AWS has been this way for a lot longer than GenAI, since the basic infrastructure products were built out early on. But when I read this line about throwing things out there quickly, I also think of Google and even Anthropic. Google has a long list of products that got created and killed, as part of their internal politics and promotion culture. Anthropic is currently rushing vibe coded slop all the time to try and win over OpenAI and set up their IPO.
Maybe all the rich high funding companies can afford to this and maybe it is the right thing for them to do. They can afford to make big mistakes without hurting their stability. A true startup or smaller company can’t - they would shutdown because one big investment that fails is enough to destroy the whole company.
Has that changed, or is it the non-AWS part of Amazon?
Anecdotally, this seems to be the new "mission statement" of many companies.
Many storied companies can be described this way. It’s a shame. Have any companies hit such scale and kept the ethos and magic of before? Is it inevitable for companies to enshitify themselves in the pursuit of their shareholder’s goals?
The recovery from being an orphaned customer account serves as the litmus test. In this case, it took someone who was unique and non-interchangeable and poked "the right bear" -- and it succeeded. But that's precisely the way that enshittification of the principle occurs.
If any of you young'uns read this, that is not how we had to do provisioning before cloud.
VMs already existed before AWS came out. You could already provision a new server usually in minutes and rent it month to month.

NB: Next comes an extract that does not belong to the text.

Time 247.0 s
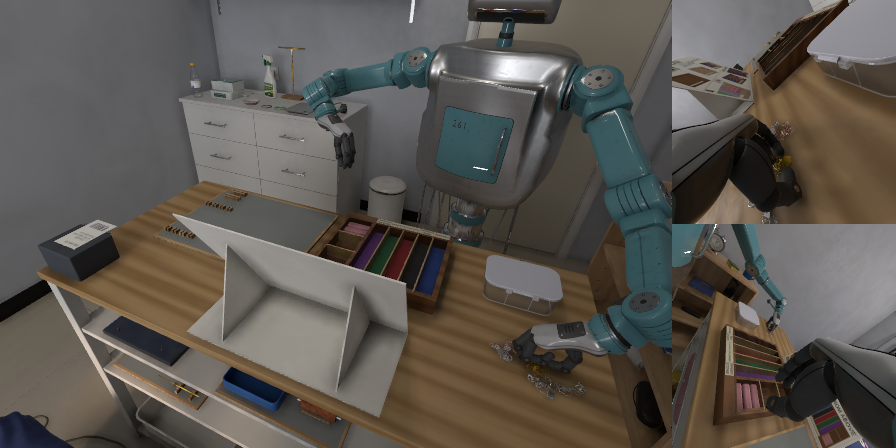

In fact, all the existing VM server companies had to start calling themselves cloud companies because pointy haired bosses couldn't understand what cloud really was.
Side note, and unpopular opinion ahead: while it takes a lot of courage to write things like this and I respect it, but being fired and writing negatively (no matter how justly) about your former employer is considered by many employers as a red flag and can hurt you going forward (even if you are 100% right).
Hardly an Amazon-only thing. In fact, enterprises need this mindset, because people moves on, retires, or just suddenly die. With that said, due to its late-stage capitalistic ethos, Amazon is just too overly gleeful about this tasteless reality of life. It's the equivalent of a nephew coming to an aunt's funeral and shouting "A week ago, I told her everybody dies! And now she did! Wasn't I right??? Everybody dies!"
> Also, last year the focus at AWS turned fully and almost desperately toward GenAI.
I wonder if I'm being too cynical, but late-stage capitalism companies also love profiteering, and the mere prospect of firing all those pesky workers and not having to pay their salaries is like cocaine to those organizations. Which is why I think Amazon fulfillment centers will at some point rent robots at a price point between 2x and 3x their current human labor costs, in the hope that it will eventually make economic sense.
> It also assumes that there is a limitless supply of people with the required skills, and a willingness to work for Amazon.
I think one major concern here is that "apparently" AWS is in such good place they don't have to worry about anything. People, their reputation, their employees, future stability, growth. Nothing is of worry. They have reached the IBM status where everything is awesome. However, executives are usually paid precisely to worry about these things. Though, we've seen executives are pretty stupid these days. So, I guess it's clear AWS is clearly not the exception.
No they utterly failed and needed a special non fungible employee to get them to do their job.
I'm glad to see that one core amazon principle has endured the 10 years since I worked there, even if none of the actual leadership principles have survived /s
It’s well into the IBM phase now. Primarily providing important but boring commodity infrastructure, but the top talent that can drive real innovation has long since left the building.
It’s race to stay relevant in AI but always seeming 2-3 steps behind everyone else is one such example of the current sad state of affairs.
AWS services still are generally reliable and available. I’d think we’d be seeing cracks here if the organization were in shambles. AWS seems to keep humming along.